= Hualongdong people =

Extinct humans that lived in eastern China around 300,000 years ago

The Hualongdong people are extinct humans that lived in eastern China around 300,000 years ago during the late Middle Pleistocene. Discovered by a research team led by Xiujie Wu and Liu Wu, of the Chinese Academy of Sciences, from the Hualong Cave (pinyin: huálóng dòng; lit.'flowery/elegant dragon cave') in Dongzhi County at Anhui Province in 2006, they are known from about 30 fossils that belong to 16 individuals. The first analysis of the skull fragments collected in 2006 suggested that they could be members of Homo erectus. For some of the specimens, their exact position as a human species is not known. More complete fossils found in 2015 indicate that they cannot be directly assigned to any Homo species as they also exhibit archaic human features. They are the first humans in Asia to have both archaic and modern human features. They are likely a distinct species that form a separate branch in the human family tree.

== Discovery ==
Chen Shengqian and Luo Hu, historical investigators in Dongzhi County, found the Hualong Cave in 2004, or 2005. With the help of palaeontologists from the Chinese Academy of Sciences, led by Xiujie Wu and Liu Wu, they discovered the cave as a palaeontological site in 2006. Initial excavation yielded human remains comprising a single tooth (lower second molar), designated specimen HLD (for Hualongdong) 1, and two pieces of a skull bone (frontal fragments) from one individual, labelled HLD 2.

A series of excavations was organised between 2014 and 2016 by which many animal fossils and stone tools were discovered. In addition, 29 human remains were found that came from about 16 individuals. The best specimen is an individual, coded HLD 6, represented by 11 fossil pieces of the skull, teeth and jaw bones. A temporal bone was the first piece found in 2014, and the rest, in 2015. Radiometric dating in 2019 established that the fossils are about 300,000 years old.

== Homo erectus ==
Two of the first human remains found in 2006 are a lower second molar (HLD 1) and skull bones (HLD 2). The two pieces of frontal bones perfectly fit to each other at one end, indicating that they were from one individual. They show small curvature with prominent temporal line and thick cranial wall like those of H. erectus. The structure and size of the tooth are also within the general features of H. erectus.

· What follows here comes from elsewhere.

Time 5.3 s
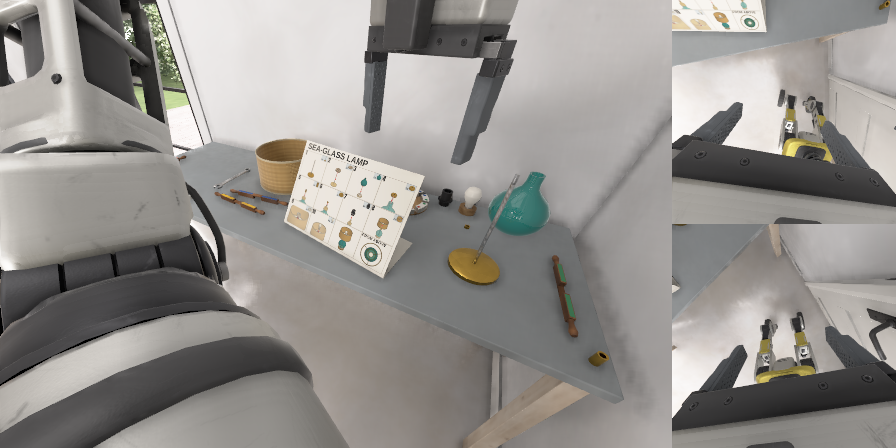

In 2015, Liu Wu announced the discovery of one of the most complete and best preserved human skulls from Hualong Cave. Popularised as "Dongzhi Man", the fossil was identified as H. erectus.

== HLD 11 ==
A femoral bone, HLD 11, was discovered in 2015 and analysed in 2020, along with smaller pieces, HLD 15 and 16. It consists of a midshaft section that is 42 mm long with intact circumference. The structure indicates it as part of the right thigh. It most resembles that of Zhoukoudian Peking Man (H. erectus), but the exact identity is unclear as it also shares features of archaic humans of the Middle to early Late Pleistocene of Europe.

== HLD 6 ==
HLD 6, represented by 11 fossil parts belong to a single individual, is the most complete human remains in Hualong Cave. Based on the teeth development, the individual was initially estimated in 2019 as between 13 and 15 years old, but revised in 2023 to 12–13 years old.

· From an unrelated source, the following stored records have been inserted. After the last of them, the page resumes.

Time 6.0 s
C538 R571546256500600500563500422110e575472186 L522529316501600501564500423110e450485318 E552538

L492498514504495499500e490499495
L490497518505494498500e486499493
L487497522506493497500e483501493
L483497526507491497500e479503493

In 2019, the skull and teeth were analysed that established the individual had a mixed feature of both archaic and modern humans. It possesses several common features with Asian archaic humans including a low and wide skull cup and nostril, as well as reduced or absent third molars. However, in contrast to other archaic humans, HLD 6 also shows features of modern humans such as flat face, chin and modern-like teeth. Report of the analysis of the facial skeleton in 2021 upheld that the flat face, poor prognathism, and nose bones are suggestive of a blend of archaic and modern human features.

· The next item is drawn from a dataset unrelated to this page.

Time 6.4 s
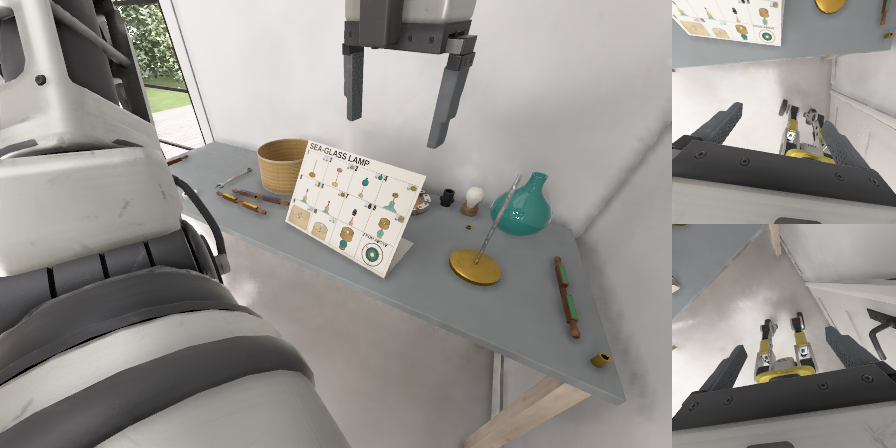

In 2020, a well preserved lower jawbone (mandible) was discovered among animal fossils that was found to be part of HLD 6. The analysis, reported in 2023, revealed that the individual shows a clear mixture of different archaic and modern humans. A thick bone along the jawline is a common feature with H. erectus. A notable archaic appearance is the lack of true chin. A true chin a defining feature of modern humans and is absent in archaic species. HLD 6 jawline is more similar to those of Denisovans than to any other humans. However, the thin wall of the jawbone is a shared featured with modern humans. Comparison with Peking Man, Neanderthals and Denisovans indicate that they cannot fit into any of the known human species, and may be a hybrid species. The study states "that the HLD 6 mandible exhibits a mosaic pattern with some features commonly found in Middle Pleistocene archaic hominins, Late Pleistocene anatomically modern humans, and recent modern humans."